When creating a pod or a deployment, you can instruct K8s to have the pod scheduled by a specific scheduler.
- When there are multiple schedulers, they must have different names so that they can be identified as separate schedulers.
- The default scheduler doesn’t need the “schedulerName” attribute defined because when it isn’t defined, it is assumed that it is the default scheduler. If you want, you can define it like so:
scheduler-config.yaml:
apiVersion: kube-scheduler.k8s.io/v1
kind: KubeSchedulerConfiguration
profiles:
- schedulerName: default-scheduler
Deploying Additional Schedulers
Create an additional custom scheduler similarly:
custom-scheduler-config.yaml:
apiVersion: kube-scheduler.k8s.io/v1
kind: KubeSchedulerConfiguration
profiles:
- schedulerName: custom-scheduler # This is the only difference from above
To deploy these Schedulers, you could download the scheduler service binary and then run the binary as a service with a set of options:
$ wget https://storage.googleapis.com/kubernetes-release/release/v1.15.0/bin/linux/amd64/kube-scheduler
kube-scheduler.service
ExecStart=/usr/local/bin/kube-scheduler
--config /etc/kubernetes/config/kube-scheduler.yaml
-
Or point the service to the custom configuration:
custom-scheduler.service
ExecStart=/usr/local/bin/kube-scheduler
--config /etc/kubernetes/config/custom-scheduler.yaml # This is the difference
Now, each scheduler utilizes the custom configuration and has its own name.

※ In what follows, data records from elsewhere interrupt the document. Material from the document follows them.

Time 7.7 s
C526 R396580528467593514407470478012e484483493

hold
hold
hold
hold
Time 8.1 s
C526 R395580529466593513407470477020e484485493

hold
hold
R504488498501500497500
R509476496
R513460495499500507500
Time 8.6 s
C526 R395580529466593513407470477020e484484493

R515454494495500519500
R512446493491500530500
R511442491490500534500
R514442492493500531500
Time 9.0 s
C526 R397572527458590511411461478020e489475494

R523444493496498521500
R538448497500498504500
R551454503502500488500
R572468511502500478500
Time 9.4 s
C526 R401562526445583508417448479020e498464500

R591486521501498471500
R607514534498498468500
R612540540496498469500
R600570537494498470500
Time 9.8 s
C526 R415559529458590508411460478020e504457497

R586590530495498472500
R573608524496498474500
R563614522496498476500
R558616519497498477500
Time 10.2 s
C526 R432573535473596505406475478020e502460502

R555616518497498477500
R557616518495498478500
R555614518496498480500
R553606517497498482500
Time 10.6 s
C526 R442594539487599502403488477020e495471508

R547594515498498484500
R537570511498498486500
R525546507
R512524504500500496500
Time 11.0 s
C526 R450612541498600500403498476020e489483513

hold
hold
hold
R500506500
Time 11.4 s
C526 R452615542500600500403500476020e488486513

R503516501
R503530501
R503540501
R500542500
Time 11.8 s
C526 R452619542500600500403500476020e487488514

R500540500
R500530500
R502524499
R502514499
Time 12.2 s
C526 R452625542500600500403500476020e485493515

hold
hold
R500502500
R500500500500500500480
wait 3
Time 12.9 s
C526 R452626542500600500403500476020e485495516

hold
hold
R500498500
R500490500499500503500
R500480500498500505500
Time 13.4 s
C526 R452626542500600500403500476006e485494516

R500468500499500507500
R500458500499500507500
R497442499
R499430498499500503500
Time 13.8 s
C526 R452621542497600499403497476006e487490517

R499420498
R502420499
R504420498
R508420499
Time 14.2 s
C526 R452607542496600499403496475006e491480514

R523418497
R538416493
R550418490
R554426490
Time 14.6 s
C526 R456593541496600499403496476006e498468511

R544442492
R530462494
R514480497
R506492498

- Note: There are other options that could be passed in as well.
The previous method of creating multiple schedulers is not the way you would deploy a custom scheduler 99% of the time today because with kubeadm deployment, all the control plane components run as a pod or a deployment within the Kubernetes cluster.
Deploying Additional Schedulers as Pods
To deploy additional schedulers as pods:
- Create a pod definition file and specify the
--kubeconfig
property, which is the path to the scheduler’s configuration file that has the authentication information to connect to the Kubernetes API Server. - Pass in the custom Kube-scheduler configuration file as a command option to the scheduler.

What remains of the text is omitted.